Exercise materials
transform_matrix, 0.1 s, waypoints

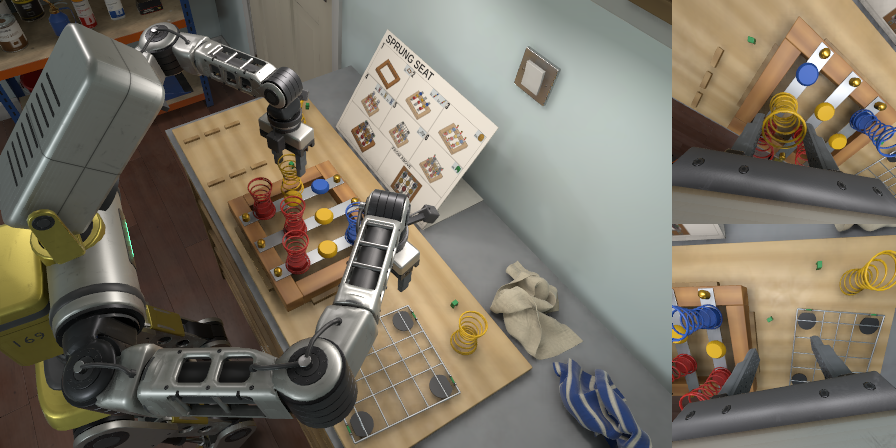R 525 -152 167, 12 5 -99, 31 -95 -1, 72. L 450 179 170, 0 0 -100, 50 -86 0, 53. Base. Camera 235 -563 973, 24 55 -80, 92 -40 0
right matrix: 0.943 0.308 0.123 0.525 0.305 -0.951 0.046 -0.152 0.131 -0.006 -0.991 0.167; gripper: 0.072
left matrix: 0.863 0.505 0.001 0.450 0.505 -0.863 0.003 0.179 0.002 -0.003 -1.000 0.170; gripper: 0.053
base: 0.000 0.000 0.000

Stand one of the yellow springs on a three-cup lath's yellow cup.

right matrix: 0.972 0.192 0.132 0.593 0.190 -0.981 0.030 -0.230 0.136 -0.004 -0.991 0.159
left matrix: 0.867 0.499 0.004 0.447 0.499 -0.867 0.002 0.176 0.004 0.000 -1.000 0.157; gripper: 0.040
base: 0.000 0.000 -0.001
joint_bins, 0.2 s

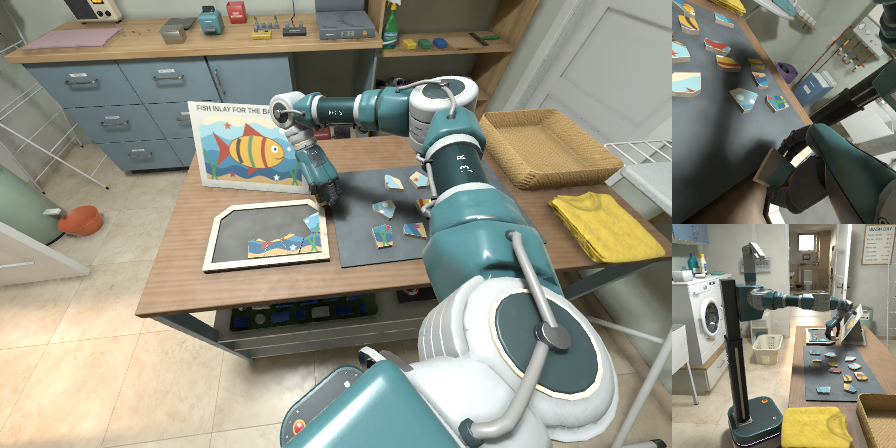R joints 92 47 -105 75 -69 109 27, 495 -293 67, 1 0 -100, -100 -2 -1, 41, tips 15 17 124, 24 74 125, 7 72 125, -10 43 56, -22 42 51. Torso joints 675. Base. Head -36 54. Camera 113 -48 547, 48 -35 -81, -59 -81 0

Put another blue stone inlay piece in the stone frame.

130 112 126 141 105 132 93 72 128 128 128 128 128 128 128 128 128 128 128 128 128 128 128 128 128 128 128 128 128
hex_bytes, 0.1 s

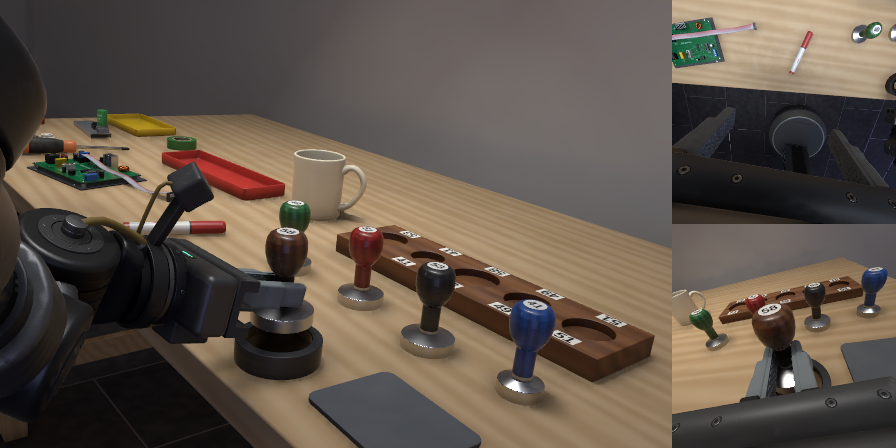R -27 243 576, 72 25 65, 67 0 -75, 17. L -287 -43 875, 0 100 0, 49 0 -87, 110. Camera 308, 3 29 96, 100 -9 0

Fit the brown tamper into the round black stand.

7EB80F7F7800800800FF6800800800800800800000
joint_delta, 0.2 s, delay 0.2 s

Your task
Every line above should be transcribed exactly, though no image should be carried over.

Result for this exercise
transform_matrix, 0.1 s, waypoints

R 525 -152 167, 12 5 -99, 31 -95 -1, 72. L 450 179 170, 0 0 -100, 50 -86 0, 53. Base. Camera 235 -563 973, 24 55 -80, 92 -40 0
right matrix: 0.943 0.308 0.123 0.525 0.305 -0.951 0.046 -0.152 0.131 -0.006 -0.991 0.167; gripper: 0.072
left matrix: 0.863 0.505 0.001 0.450 0.505 -0.863 0.003 0.179 0.002 -0.003 -1.000 0.170; gripper: 0.053
base: 0.000 0.000 0.000

Stand one of the yellow springs on a three-cup lath's yellow cup.

right matrix: 0.972 0.192 0.132 0.593 0.190 -0.981 0.030 -0.230 0.136 -0.004 -0.991 0.159
left matrix: 0.867 0.499 0.004 0.447 0.499 -0.867 0.002 0.176 0.004 0.000 -1.000 0.157; gripper: 0.040
base: 0.000 0.000 -0.001
joint_bins, 0.2 s

R joints 92 47 -105 75 -69 109 27, 495 -293 67, 1 0 -100, -100 -2 -1, 41, tips 15 17 124, 24 74 125, 7 72 125, -10 43 56, -22 42 51. Torso joints 675. Base. Head -36 54. Camera 113 -48 547, 48 -35 -81, -59 -81 0

Put another blue stone inlay piece in the stone frame.

130 112 126 141 105 132 93 72 128 128 128 128 128 128 128 128 128 128 128 128 128 128 128 128 128 128 128 128 128
hex_bytes, 0.1 s

R -27 243 576, 72 25 65, 67 0 -75, 17. L -287 -43 875, 0 100 0, 49 0 -87, 110. Camera 308, 3 29 96, 100 -9 0

Fit the brown tamper into the round black stand.

7EB80F7F7800800800FF6800800800800800800000
joint_delta, 0.2 s, delay 0.2 s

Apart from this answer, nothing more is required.